Xerces Blue and Silvery Blue mapping and variant calling
The ancient DNA reads were
clipped using AdapterRemoval v2.2 (32), sequencing adapters were
removed. Only reads longer than 25bp were kept. Filtered reads were
mapped against the G. alexis assembly with Burrows-Wheeler
Aligner (BWA) (33), using the backtrack algorithm, setting no
trimming, disabling seed (-l 1024), increasing stringency for edit
distance (-n 0.01), and allowing opening of 2 gaps (33, 34) Duplicated
reads were removed using -tools MarkDuplicates (35). Mapped reads with
mapping quality below 25 were removed using Samtools (36).

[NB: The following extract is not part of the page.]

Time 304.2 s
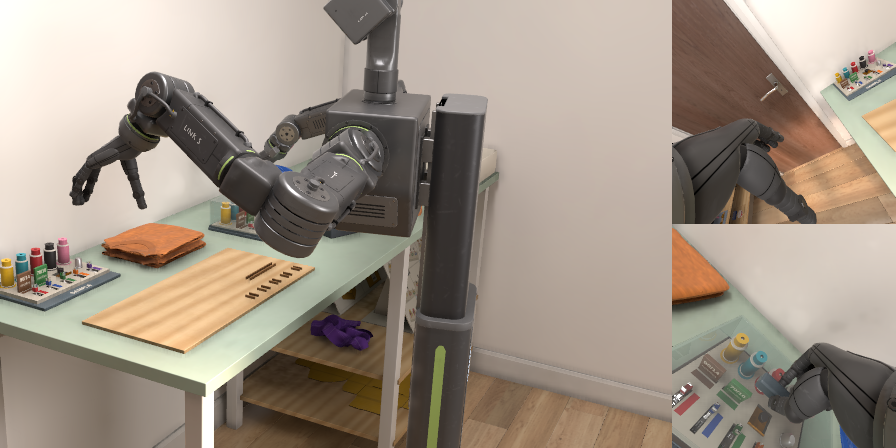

Basic mapping statistics were generated using Qualimap 2 (37). The
resulting reads were examined with PMDtools and MapDamage2 to assess the
degradation rate of the data, which is a sign of authenticity (38,39).
We detected the presence of typical aDNA-damaged bases at the end of
reads and pmd score distribution that could be attributed to an
authentic museum sample (38) (Fig. S8). To avoid problems in the next
steps, we trimmed 2 nt from each read end using BamUtil trimbam (40).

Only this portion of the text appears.